Therapy with loop diuretics, saline solution, bisphosphonates (zoledronate) and steroids (methyl prednisone) was set and electrolytes were reintegrated, obtaining the restoration of normal lab values and a progressive improvement of the clinical conditions. Antibiotic therapy was continued with Piperacillin/Tazobactam (13.5 g/day) and insulin treatment was administered instead of oral hypoglycemic therapy.

On 11/02/14 the patient underwent surgical operation of video-assisted lower left parathyroidectomy (MIVAP).

A video-assisted minicervicotomy was performed. After mobilization of the lower pole of the left thyroid lobe, an inferior ipsilateral parathyroid gland of considerably increased size (about 3.5 cm), with hard-elastic consistency, tenaciously attached to the thyroid parenchyma in the deep paraoesophageal area was found. The size of the parathyroid gland and its tenacious adhesions to the surrounding tissues did not allow to perform the video assisted procedure, for this reason the surgical incision was extended. Parathyroidectomy was performed following identification of the left recurrent laryngeal nerve which presented a tortuous course and multiple adhesions around the parathyroid capsule. Following an accurate hemostasis, a single vacuum drain was positioned. The surgical access was closed with layered suture of the wound and intradermal skin suture.

Intraoperative serum PTH assay showed a significant decrease, higher than 50% compared to the initial value, in parathormone serum levels from time 0 (1579 pg/mL) to time 5 (457pg/mL) to time 10 (357 pg/mL) compatible with excision of the hyperfunctioning gland in a patient with reduced hormonal urinary clearance due to chronic kidney disease.

In the third postoperative day the patient presented paresthesia with serum calcium levels of 7,1 mg/dl. Intravenous infusion of 2 g of calcium gluconate were administered with symptoms remission. Oral therapy was then set up with sodium bicarbonate, calcium carbonate (1 g x3/day) and calcitriol (0.5 mcg x3/day), continued for five days after discharge. The remaining post-operative course took place regularly and the patient was therefore discharged on 15/02. Check-ups were continued during postoperative period, through laboratory tests, for about 10 days, with final values of: serum PTH 130 pg/mL, Calcium serum levels 7.7 mg/dL and serum creatinine 2.2mg/dL.

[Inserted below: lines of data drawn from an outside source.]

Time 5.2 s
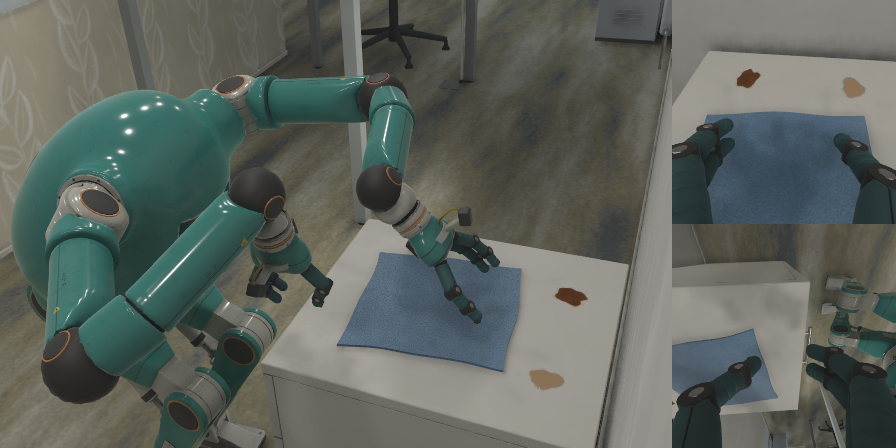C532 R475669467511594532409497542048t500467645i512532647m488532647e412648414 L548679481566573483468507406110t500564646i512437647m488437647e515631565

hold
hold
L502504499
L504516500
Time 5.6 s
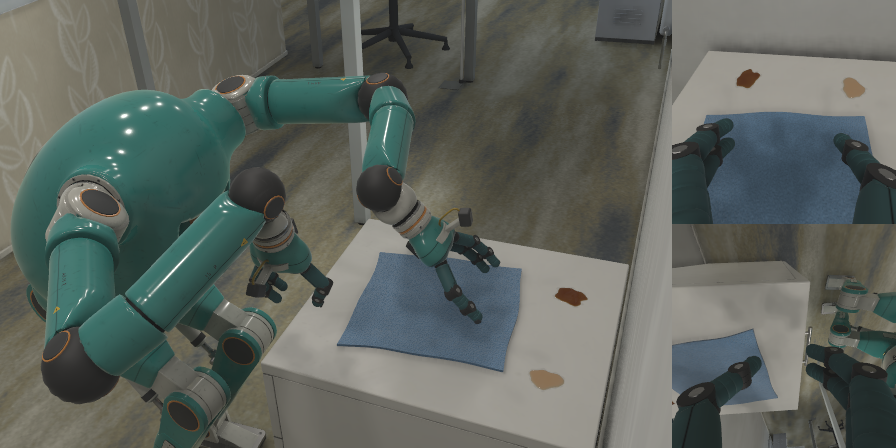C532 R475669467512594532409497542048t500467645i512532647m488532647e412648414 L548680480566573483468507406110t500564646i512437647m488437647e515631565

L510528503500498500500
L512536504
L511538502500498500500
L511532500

Final histological examination documented the presence of a parathyroid tumor.

Discussion

In literature reported cases of acute hypercalcemia caused by primary hyperparathyroidism are rare. The diagnosis is often misunderstood until the patient is admitted for an acute event involving the nervous system or the gastrointestinal tract. Our case is peculiar because of:

extremely high serum calcium levels;

the worsening of the neurological symptoms after cytological examination by needle aspiration;

the size of the gland;

serum PTH slightly higher than normal after the surgical procedure, due to renal impairment caused by hypercalcaemia with serum creatinin levels higher than normal values.

If hypercalcemia persists after the beginning of a specific therapy there is an indication to perform an emergency parathyroidectomy; in our case the surgical procedure was performed some days after the diagnosis because the calcium serum levels had returned to normal values with significant improvement of the clinical conditions, despite persistence of high serum PTH values (1-6).